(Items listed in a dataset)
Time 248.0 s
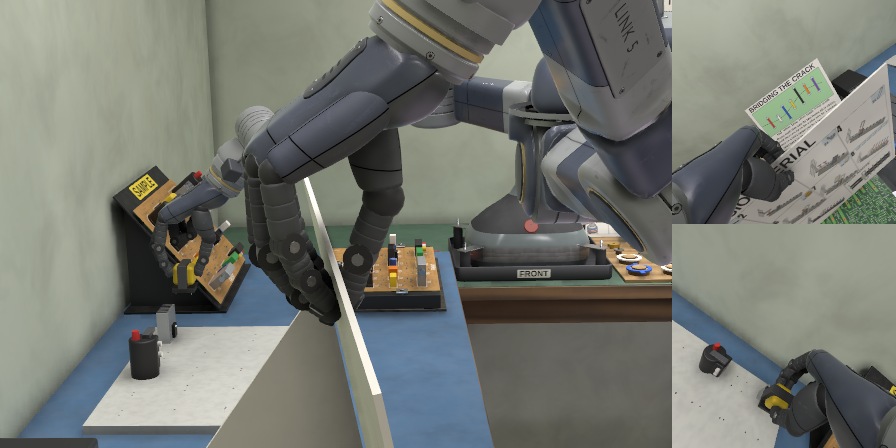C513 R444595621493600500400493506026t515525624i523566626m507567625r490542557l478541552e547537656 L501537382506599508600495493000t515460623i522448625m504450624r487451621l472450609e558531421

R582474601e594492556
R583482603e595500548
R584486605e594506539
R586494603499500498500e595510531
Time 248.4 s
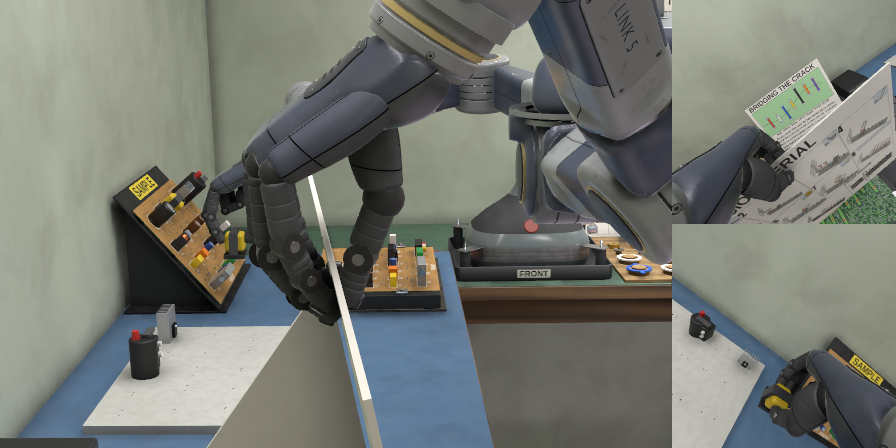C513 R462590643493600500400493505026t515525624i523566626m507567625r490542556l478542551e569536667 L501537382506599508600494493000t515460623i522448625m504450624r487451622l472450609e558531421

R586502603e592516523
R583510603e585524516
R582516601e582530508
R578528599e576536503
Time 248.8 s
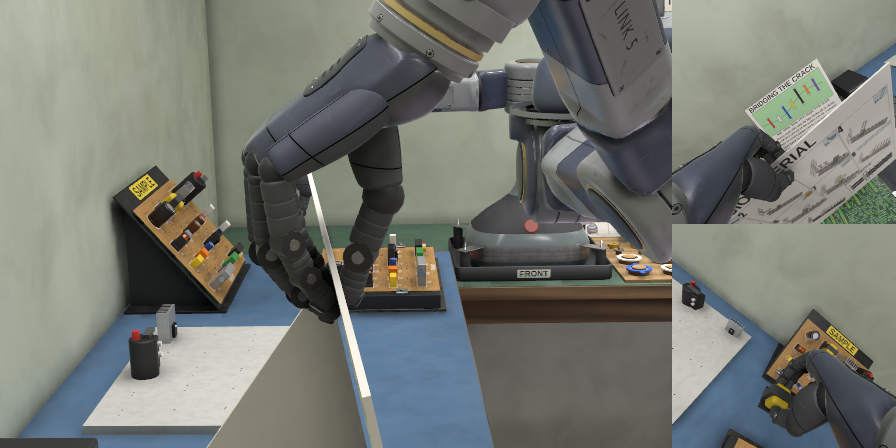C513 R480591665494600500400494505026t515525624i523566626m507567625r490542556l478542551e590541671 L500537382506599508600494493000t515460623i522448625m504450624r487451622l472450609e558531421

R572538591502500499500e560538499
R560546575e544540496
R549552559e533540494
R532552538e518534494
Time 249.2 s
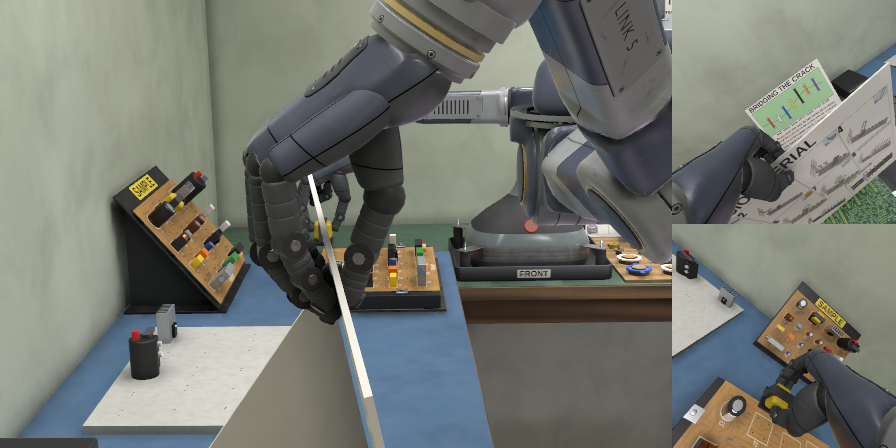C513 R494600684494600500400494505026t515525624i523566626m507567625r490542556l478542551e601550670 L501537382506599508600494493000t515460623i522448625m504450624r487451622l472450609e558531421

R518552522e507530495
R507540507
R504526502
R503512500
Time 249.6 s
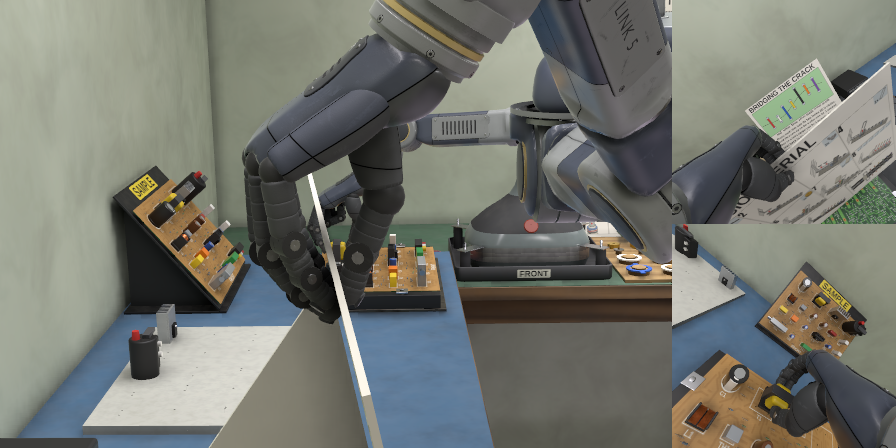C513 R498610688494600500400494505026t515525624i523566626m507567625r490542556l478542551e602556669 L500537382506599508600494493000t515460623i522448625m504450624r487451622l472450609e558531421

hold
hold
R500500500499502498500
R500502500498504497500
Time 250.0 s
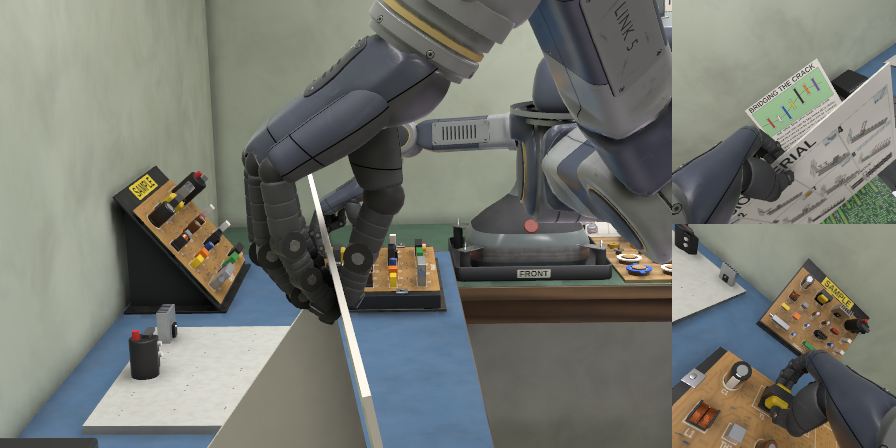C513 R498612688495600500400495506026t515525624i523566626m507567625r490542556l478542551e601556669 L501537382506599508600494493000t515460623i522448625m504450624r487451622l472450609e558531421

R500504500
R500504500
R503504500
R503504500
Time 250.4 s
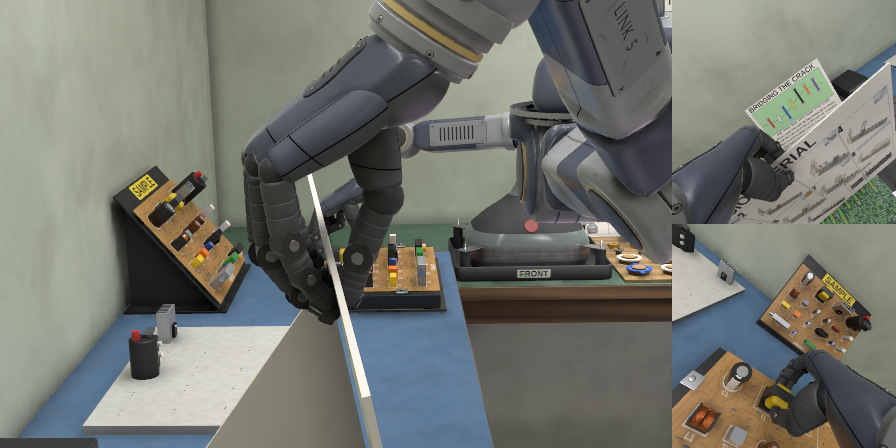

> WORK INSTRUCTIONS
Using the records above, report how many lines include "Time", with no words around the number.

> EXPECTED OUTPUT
7